BeetBeater: waterless beet processing for biogas plants
BeetBeater: waterless beet processing for biogas plants
Damme, November-12, 2012 - The Grimme BeetBeater is the first system which works without water for a complete stone separation and preparation of sugar beet. This ensures an economic use of biogas processing all year round. Until today, traditional energy intense washing systems with poor output achieved a clean stone separation of sugar beet. The high creation of waste water becomes more and more of a problem concerning recycling. This has kept many bio gas plant farmers away from using sugar beet for their biogas plant.
The BeetBeater processes the beet directly before it enters the fermenter. The Receiving Hopper with its 20 m³ capacity receives ensilaged or fresh sugar beet. The cost effectice key is the ensilaged beet which enables the farmer to feed the biogas plant all the year round.
The Receiving Hopper transfers the sugar beet onto the roller table consisting of six 1.2 m wide PU coils with infinitely distance and speed adjustment. The roller table ensures the final beet cleaning of soil and trash separation and forwards it to the turnstile. Sugar beet and remaining stones are lined up in a tray, with 2 axial rollers at the bottom and plain rollers at the side. Forwarded from the tray the beet and stones are transfered onto the patented* stone separator KEinstein (meaning no stones). This accustic system detects stones and beet and flips the stones out of the crop flow within seconds. Stopping of the machine for stone separation becomes unnecessary and only sugar beet is fed to the crumble rotor.

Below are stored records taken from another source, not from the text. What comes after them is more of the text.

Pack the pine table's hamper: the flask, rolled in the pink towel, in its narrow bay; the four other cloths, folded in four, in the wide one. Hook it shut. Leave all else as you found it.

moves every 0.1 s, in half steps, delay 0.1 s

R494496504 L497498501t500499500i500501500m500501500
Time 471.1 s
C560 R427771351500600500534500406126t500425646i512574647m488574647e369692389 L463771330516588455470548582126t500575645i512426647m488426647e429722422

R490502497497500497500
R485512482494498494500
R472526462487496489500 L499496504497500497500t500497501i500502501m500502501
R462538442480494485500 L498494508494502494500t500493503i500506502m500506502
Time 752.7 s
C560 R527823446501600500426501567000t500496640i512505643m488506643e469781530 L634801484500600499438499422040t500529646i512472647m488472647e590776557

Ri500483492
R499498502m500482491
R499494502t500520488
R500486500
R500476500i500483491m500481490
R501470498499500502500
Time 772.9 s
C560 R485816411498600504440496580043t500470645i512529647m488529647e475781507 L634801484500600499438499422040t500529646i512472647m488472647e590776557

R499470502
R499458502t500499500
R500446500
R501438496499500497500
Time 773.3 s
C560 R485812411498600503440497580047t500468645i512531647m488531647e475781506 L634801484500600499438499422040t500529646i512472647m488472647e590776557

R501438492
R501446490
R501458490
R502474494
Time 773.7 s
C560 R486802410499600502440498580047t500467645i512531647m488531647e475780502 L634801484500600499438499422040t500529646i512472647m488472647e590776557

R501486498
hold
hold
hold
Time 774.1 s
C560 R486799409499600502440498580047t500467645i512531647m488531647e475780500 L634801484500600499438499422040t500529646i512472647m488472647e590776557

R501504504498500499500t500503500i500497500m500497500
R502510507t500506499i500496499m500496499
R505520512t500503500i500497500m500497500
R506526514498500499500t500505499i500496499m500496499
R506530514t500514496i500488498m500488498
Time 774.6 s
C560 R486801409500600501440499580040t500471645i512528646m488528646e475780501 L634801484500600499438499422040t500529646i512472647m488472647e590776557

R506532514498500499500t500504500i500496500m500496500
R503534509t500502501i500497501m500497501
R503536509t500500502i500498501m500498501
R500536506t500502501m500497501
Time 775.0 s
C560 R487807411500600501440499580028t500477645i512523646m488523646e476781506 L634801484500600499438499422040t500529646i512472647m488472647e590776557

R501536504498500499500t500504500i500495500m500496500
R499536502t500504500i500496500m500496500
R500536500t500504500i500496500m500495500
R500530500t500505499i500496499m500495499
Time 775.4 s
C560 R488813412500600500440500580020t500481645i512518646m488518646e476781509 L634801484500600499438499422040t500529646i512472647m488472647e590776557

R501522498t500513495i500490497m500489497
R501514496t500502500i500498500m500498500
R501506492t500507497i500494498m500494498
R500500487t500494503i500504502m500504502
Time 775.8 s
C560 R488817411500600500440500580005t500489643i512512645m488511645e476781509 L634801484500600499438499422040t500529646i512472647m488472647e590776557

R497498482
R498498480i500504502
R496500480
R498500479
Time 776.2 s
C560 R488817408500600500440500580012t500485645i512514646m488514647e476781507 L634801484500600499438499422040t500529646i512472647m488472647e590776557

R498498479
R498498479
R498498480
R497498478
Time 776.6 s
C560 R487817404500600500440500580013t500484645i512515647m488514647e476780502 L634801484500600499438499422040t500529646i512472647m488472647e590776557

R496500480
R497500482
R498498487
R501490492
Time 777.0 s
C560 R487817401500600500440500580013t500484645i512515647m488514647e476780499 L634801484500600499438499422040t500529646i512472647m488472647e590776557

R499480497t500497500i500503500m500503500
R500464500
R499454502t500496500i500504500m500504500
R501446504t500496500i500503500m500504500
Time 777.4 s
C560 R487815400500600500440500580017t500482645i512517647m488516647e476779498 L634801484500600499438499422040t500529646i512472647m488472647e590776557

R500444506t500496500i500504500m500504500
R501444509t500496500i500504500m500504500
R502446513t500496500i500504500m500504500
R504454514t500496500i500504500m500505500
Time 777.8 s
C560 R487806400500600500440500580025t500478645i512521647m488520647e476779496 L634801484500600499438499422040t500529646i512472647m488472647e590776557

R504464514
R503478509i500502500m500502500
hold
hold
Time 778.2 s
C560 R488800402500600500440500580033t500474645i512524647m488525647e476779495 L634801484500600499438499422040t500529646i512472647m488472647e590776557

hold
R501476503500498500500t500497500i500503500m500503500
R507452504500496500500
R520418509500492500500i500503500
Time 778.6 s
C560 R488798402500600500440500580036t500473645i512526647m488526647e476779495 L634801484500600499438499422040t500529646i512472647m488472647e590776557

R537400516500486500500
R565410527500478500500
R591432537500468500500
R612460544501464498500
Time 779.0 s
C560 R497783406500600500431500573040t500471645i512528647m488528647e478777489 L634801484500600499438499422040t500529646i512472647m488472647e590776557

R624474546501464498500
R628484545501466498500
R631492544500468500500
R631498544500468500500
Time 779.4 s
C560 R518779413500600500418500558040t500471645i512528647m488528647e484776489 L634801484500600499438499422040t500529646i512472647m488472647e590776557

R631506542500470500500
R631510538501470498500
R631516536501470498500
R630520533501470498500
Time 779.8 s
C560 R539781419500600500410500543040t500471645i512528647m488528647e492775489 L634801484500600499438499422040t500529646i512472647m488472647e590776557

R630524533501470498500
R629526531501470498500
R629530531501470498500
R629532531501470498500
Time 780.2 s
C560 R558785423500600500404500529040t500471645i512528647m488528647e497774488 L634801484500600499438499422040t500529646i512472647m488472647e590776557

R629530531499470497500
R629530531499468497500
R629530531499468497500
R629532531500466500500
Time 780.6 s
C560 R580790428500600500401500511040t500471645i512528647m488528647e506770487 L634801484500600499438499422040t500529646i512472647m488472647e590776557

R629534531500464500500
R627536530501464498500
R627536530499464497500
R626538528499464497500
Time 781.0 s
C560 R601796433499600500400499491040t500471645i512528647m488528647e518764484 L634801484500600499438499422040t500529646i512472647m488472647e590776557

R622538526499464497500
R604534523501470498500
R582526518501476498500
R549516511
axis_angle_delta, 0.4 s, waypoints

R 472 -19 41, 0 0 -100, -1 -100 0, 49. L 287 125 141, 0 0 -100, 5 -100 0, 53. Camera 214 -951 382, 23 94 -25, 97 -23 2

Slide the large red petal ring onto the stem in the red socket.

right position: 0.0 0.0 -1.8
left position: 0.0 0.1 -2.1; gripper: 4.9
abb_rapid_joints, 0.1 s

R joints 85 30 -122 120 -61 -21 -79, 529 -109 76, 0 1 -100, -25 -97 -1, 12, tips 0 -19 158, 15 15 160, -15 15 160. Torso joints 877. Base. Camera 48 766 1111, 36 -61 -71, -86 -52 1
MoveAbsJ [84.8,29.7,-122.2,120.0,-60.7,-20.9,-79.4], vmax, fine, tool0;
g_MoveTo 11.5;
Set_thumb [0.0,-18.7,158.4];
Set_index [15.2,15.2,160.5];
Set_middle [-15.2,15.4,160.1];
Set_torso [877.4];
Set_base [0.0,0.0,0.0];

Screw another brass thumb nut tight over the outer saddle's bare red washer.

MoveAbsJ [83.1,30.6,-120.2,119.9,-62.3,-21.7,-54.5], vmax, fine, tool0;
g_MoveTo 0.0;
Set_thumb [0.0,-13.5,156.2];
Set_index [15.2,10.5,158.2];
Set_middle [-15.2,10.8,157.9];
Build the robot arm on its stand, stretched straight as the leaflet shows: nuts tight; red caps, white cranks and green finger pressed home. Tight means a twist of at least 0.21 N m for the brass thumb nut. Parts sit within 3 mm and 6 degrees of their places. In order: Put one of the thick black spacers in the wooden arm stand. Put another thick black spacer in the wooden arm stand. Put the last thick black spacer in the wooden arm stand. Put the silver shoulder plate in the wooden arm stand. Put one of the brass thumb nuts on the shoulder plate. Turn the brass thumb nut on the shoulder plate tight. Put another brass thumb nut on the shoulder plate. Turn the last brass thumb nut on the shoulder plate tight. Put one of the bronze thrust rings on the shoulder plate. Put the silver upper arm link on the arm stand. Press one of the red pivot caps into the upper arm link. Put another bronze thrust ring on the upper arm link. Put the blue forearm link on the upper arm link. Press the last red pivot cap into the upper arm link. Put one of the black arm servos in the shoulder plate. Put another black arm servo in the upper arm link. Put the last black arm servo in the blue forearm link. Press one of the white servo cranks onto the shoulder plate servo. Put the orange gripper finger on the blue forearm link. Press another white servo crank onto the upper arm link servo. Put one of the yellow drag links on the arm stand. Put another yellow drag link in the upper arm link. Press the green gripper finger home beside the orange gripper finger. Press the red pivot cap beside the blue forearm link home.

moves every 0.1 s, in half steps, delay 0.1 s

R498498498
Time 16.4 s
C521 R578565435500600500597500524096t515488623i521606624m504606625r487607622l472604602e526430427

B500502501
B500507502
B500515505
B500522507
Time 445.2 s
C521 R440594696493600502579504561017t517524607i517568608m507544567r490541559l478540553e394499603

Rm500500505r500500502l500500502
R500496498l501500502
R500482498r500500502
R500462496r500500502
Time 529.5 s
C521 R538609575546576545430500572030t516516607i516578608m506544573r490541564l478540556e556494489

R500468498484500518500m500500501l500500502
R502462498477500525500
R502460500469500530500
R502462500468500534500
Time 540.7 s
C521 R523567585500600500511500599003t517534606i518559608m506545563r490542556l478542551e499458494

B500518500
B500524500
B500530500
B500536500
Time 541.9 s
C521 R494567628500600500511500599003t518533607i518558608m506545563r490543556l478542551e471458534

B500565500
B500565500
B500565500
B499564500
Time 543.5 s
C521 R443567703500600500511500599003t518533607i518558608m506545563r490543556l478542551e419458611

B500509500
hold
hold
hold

Heavy duty crumble rotors cut the sugar beet into small matchbox sized chips, thus allowing a fast processing of the microorganisms in the biogas plant. For safety reasons an extra stone protection has been fitted to the crumble rotor. Should a stone pass into the crumble rotor it would block the cutter. Immediately the beet feeding stops, reversing of the rotor starts and transfers the stone through a stone flap out of the beet flow. Then automatically the beet flow starts again.